二人はそんな何気ない束の間の日常を、心行くまで満喫している。未来に何が待ち受けていようと、今この瞬間が輝いてさえいればいい。口には出さずとも、お互いがお互いを最も必要としている二人だった。




─────決戦当日




空は雲ひとつ無く晴れ渡り、頬を撫でて行く風も爽やかに感じられる、絶好の行楽日和。だが的場組の周辺はそんなのどかな雰囲気とは相反して、異様な緊張と人いきれで包まれていた。



手打ち試合の出場者、修司、タカシ、周明へ一言激励の言葉を掛けようと、何百人という強面の猛者共が集まったのだ。

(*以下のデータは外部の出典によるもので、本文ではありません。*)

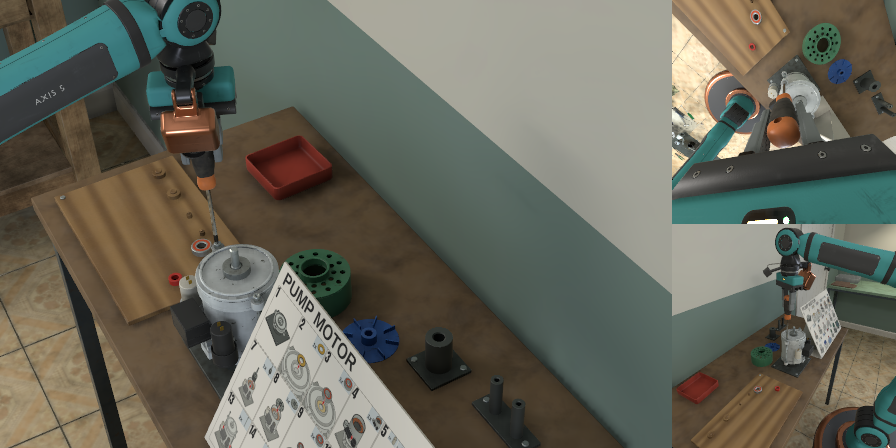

的場組、石田組、そして滅多な事では表に顔を出さない芍薬のメンバーまでもが集結し、自らの組織を代表する者に激励の言葉を掛け、握手を交わしていく。



「頑張ってくれよな」「期待してます」



「頑張るよ、安心しててくれ」



「極道の未来はお前らに掛かってるんだ」「奴らに痛い目見せてやって下さい」



「ああ、俺達に任せときな」



そうこうしている内、列も最後になって、タカシが疲れた様子で修司に耳打ちした。



「修司、A○Bも大変なんだろうな。試合前だってのに、俺なんかもうヘトヘトだよ」



「バカヤロ、みんな俺達の為に集まってくれてんだぞ!」



そうしてタカシをどやし付けている修司の手を、的場組組長、ヒデこと加納秀明がギュッと握ってきた。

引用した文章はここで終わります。